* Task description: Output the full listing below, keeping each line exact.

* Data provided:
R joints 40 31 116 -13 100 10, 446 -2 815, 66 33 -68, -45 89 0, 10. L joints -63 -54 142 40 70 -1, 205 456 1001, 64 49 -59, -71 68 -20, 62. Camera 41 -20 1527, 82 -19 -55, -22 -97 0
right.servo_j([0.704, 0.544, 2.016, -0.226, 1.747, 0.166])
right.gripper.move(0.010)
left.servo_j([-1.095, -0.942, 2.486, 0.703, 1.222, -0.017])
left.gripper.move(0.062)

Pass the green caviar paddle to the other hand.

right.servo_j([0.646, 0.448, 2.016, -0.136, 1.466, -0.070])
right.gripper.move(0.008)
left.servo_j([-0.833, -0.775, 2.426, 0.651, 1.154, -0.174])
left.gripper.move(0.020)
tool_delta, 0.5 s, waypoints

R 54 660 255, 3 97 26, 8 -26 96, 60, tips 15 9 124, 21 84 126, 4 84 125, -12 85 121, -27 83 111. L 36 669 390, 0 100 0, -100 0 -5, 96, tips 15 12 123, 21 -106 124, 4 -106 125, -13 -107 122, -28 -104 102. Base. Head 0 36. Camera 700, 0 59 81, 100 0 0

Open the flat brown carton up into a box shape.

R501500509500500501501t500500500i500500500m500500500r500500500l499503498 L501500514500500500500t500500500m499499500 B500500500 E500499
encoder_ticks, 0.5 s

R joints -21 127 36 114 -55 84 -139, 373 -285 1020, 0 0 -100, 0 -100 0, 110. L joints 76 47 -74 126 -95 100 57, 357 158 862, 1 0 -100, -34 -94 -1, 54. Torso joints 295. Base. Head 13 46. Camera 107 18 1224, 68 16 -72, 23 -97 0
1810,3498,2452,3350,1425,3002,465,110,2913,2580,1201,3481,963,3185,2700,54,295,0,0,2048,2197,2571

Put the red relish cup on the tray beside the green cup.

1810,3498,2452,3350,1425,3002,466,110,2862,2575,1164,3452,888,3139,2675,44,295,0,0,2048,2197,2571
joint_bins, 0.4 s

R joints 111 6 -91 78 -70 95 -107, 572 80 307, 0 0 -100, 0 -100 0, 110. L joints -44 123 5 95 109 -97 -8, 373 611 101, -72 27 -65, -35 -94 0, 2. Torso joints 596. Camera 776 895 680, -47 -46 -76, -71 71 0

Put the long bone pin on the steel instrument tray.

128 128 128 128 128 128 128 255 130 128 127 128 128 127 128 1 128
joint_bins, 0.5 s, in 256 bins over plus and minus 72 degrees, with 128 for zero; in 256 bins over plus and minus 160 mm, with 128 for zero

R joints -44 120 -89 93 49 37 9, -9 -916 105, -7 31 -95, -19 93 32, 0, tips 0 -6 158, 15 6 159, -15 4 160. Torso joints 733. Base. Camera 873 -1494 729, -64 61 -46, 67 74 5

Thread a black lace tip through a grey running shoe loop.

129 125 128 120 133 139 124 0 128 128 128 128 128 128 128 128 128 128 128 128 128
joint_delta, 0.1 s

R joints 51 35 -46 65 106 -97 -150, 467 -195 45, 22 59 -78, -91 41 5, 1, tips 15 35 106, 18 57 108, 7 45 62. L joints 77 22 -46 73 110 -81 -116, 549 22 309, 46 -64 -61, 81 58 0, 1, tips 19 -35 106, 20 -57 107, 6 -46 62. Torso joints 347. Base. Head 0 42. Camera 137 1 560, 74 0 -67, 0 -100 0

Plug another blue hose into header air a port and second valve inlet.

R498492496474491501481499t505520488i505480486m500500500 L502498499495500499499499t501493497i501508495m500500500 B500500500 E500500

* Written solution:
R joints 40 31 116 -13 100 10, 446 -2 815, 66 33 -68, -45 89 0, 10. L joints -63 -54 142 40 70 -1, 205 456 1001, 64 49 -59, -71 68 -20, 62. Camera 41 -20 1527, 82 -19 -55, -22 -97 0
right.servo_j([0.704, 0.544, 2.016, -0.226, 1.747, 0.166])
right.gripper.move(0.010)
left.servo_j([-1.095, -0.942, 2.486, 0.703, 1.222, -0.017])
left.gripper.move(0.062)

Pass the green caviar paddle to the other hand.

right.servo_j([0.646, 0.448, 2.016, -0.136, 1.466, -0.070])
right.gripper.move(0.008)
left.servo_j([-0.833, -0.775, 2.426, 0.651, 1.154, -0.174])
left.gripper.move(0.020)
tool_delta, 0.5 s, waypoints

R 54 660 255, 3 97 26, 8 -26 96, 60, tips 15 9 124, 21 84 126, 4 84 125, -12 85 121, -27 83 111. L 36 669 390, 0 100 0, -100 0 -5, 96, tips 15 12 123, 21 -106 124, 4 -106 125, -13 -107 122, -28 -104 102. Base. Head 0 36. Camera 700, 0 59 81, 100 0 0

Open the flat brown carton up into a box shape.

R501500509500500501501t500500500i500500500m500500500r500500500l499503498 L501500514500500500500t500500500m499499500 B500500500 E500499
encoder_ticks, 0.5 s

R joints -21 127 36 114 -55 84 -139, 373 -285 1020, 0 0 -100, 0 -100 0, 110. L joints 76 47 -74 126 -95 100 57, 357 158 862, 1 0 -100, -34 -94 -1, 54. Torso joints 295. Base. Head 13 46. Camera 107 18 1224, 68 16 -72, 23 -97 0
1810,3498,2452,3350,1425,3002,465,110,2913,2580,1201,3481,963,3185,2700,54,295,0,0,2048,2197,2571

Put the red relish cup on the tray beside the green cup.

1810,3498,2452,3350,1425,3002,466,110,2862,2575,1164,3452,888,3139,2675,44,295,0,0,2048,2197,2571
joint_bins, 0.4 s

R joints 111 6 -91 78 -70 95 -107, 572 80 307, 0 0 -100, 0 -100 0, 110. L joints -44 123 5 95 109 -97 -8, 373 611 101, -72 27 -65, -35 -94 0, 2. Torso joints 596. Camera 776 895 680, -47 -46 -76, -71 71 0

Put the long bone pin on the steel instrument tray.

128 128 128 128 128 128 128 255 130 128 127 128 128 127 128 1 128
joint_bins, 0.5 s, in 256 bins over plus and minus 72 degrees, with 128 for zero; in 256 bins over plus and minus 160 mm, with 128 for zero

R joints -44 120 -89 93 49 37 9, -9 -916 105, -7 31 -95, -19 93 32, 0, tips 0 -6 158, 15 6 159, -15 4 160. Torso joints 733. Base. Camera 873 -1494 729, -64 61 -46, 67 74 5

Thread a black lace tip through a grey running shoe loop.

129 125 128 120 133 139 124 0 128 128 128 128 128 128 128 128 128 128 128 128 128
joint_delta, 0.1 s

R joints 51 35 -46 65 106 -97 -150, 467 -195 45, 22 59 -78, -91 41 5, 1, tips 15 35 106, 18 57 108, 7 45 62. L joints 77 22 -46 73 110 -81 -116, 549 22 309, 46 -64 -61, 81 58 0, 1, tips 19 -35 106, 20 -57 107, 6 -46 62. Torso joints 347. Base. Head 0 42. Camera 137 1 560, 74 0 -67, 0 -100 0

Plug another blue hose into header air a port and second valve inlet.

R498492496474491501481499t505520488i505480486m500500500 L502498499495500499499499t501493497i501508495m500500500 B500500500 E500500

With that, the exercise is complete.